The story revealed that the Greek National Intelligence Service was intercepting a journalist’s phone. “Reading through some of the details, the names and incidents mentioned seemed too familiar,” Malichudis said. “I called a few of my colleagues, asking them to read the story and check that I wasn’t going mad.” He finally contacted the journalist who worked on the story, who confirmed that it was about him. 

EfSyn’s story, which relied on redacted secret material, referred to “information coming from a highly credible source,” that a journalist was searching in Kos for a 12-year-old boy from Syria named Jamal, whose artwork had appeared on the cover of a special supplement of French newspaper Le Monde. “Refugee stories are treated as national security issues” Malichudis said, “and that’s why I think they were tapping my phone.”

The story has been all but ignored in Greece. But Malichudis is grateful for support from international organizations. The Media Freedom Rapid Response (MFRR) announced that it will be holding an online fact-finding mission to Greece to assess increasing concerns about media freedom and the safety of journalists in the country. It cited “the murder of veteran crime reporter Giorgos Karaivaz and the limited progress of the investigation into the crime; numerous attacks on journalists; interferences faced by reporters specialising in migration, including surveillance by state authorities” among other issues. 

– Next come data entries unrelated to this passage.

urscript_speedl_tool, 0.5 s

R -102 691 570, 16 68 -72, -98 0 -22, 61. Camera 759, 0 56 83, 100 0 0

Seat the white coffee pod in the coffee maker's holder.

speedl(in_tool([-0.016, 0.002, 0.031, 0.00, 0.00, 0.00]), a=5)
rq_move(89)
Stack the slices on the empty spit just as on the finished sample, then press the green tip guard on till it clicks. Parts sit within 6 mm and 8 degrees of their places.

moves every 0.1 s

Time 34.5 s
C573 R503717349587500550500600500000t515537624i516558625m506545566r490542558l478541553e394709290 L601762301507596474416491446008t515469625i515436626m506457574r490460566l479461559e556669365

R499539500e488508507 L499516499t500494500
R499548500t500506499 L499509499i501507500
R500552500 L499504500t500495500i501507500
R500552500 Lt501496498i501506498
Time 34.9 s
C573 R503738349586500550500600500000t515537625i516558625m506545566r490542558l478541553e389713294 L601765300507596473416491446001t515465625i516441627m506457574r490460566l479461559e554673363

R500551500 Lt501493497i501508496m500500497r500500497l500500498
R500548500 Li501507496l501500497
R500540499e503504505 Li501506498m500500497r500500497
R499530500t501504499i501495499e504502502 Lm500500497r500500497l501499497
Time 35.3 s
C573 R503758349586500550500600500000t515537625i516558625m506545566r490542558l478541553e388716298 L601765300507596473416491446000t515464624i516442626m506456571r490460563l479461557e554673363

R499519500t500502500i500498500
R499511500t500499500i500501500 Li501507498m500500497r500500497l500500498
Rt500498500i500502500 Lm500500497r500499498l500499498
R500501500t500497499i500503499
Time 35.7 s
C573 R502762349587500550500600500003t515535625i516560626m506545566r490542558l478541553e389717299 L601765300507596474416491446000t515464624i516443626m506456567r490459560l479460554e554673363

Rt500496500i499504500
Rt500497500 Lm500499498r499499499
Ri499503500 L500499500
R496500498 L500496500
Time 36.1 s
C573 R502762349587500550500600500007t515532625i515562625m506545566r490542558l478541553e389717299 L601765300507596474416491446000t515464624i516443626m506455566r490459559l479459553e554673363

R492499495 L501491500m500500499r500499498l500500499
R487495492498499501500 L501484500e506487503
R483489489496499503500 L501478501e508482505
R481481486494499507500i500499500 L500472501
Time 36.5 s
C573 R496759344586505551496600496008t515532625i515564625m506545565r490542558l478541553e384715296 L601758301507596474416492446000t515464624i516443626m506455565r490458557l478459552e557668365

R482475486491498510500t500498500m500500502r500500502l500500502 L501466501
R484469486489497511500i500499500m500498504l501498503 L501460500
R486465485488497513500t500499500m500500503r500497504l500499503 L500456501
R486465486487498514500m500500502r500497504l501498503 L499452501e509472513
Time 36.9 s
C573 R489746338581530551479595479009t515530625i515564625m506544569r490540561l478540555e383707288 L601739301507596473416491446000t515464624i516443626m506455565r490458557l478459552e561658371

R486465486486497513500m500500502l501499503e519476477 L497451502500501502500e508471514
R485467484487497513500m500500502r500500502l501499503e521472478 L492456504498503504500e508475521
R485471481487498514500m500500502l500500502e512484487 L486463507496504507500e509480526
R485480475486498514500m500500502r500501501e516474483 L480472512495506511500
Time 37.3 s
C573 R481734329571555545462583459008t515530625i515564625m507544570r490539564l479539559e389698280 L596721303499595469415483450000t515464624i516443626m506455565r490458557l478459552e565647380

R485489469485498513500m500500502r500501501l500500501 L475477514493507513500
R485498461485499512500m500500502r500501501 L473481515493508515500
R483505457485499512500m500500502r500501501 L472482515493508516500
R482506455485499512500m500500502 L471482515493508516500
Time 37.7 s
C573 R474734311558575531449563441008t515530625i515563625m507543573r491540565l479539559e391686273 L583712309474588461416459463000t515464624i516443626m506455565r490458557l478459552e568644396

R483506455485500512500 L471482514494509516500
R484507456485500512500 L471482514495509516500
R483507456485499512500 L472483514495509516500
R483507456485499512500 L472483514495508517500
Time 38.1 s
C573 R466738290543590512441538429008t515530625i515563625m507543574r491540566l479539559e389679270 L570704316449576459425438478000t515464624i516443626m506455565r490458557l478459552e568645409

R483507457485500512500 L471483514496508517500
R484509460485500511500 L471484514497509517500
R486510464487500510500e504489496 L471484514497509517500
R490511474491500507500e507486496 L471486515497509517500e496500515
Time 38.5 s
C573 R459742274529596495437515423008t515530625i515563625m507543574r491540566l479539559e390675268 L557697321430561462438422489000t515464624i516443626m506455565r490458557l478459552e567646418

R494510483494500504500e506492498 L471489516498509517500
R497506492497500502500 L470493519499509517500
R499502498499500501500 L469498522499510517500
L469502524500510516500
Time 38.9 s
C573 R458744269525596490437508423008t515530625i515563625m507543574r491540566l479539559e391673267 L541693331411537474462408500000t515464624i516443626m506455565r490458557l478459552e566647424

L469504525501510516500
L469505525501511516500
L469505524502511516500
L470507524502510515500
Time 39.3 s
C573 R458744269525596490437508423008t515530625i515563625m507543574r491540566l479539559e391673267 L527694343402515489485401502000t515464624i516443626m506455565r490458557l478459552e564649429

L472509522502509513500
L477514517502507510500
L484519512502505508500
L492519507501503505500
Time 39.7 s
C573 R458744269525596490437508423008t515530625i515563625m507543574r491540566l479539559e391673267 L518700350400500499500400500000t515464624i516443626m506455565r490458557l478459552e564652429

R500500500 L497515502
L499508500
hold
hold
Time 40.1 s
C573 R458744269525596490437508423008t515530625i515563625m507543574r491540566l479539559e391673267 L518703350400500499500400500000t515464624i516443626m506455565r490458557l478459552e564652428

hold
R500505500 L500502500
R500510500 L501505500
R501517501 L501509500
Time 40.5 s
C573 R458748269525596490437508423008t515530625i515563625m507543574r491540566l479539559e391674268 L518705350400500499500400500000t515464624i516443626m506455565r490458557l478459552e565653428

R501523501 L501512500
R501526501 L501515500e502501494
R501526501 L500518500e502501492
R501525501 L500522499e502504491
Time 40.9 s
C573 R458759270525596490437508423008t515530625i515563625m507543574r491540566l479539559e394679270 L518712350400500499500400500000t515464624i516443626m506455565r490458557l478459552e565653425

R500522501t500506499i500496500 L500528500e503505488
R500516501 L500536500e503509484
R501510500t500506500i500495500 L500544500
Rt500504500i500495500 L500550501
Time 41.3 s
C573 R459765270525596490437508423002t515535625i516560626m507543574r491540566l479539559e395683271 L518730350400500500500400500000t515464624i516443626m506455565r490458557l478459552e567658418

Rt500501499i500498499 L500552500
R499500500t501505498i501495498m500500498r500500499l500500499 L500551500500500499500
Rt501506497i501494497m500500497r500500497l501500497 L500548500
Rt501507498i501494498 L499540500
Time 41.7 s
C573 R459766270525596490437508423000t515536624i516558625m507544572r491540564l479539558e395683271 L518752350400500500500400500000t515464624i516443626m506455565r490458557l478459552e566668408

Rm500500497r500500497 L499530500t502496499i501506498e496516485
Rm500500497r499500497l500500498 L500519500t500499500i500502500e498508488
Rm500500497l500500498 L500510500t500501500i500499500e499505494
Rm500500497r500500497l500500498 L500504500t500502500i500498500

“It’s a very suffocating landscape for critical and independent reporting,” said Laurens Hueting, Senior Advocacy Officer in the European Centre for Press and Media Freedom, who participated in the investigation, citing how “government control over the state-run media, the very large majority of the media landscape being owned by very few people who are close to New Democracy [the Greek ruling party] combines with a very high level of concern about its image abroad. Which then leads to lots of violations in the context of migration reporting.” 

Hueting’s overall impression, he said, was that “you can’t hold the authorities to account whether it’s on migration, whether its on police brutality, whether it’s on economic decisions, there is very limited space in the landscape for contrarian voice.”

 

Yiannis Baboulias is a journalist based in London, a member of the investigative outfit The Manifold and 2020 Resonant Voices fellow with the Balkan Investigative Reporting Network.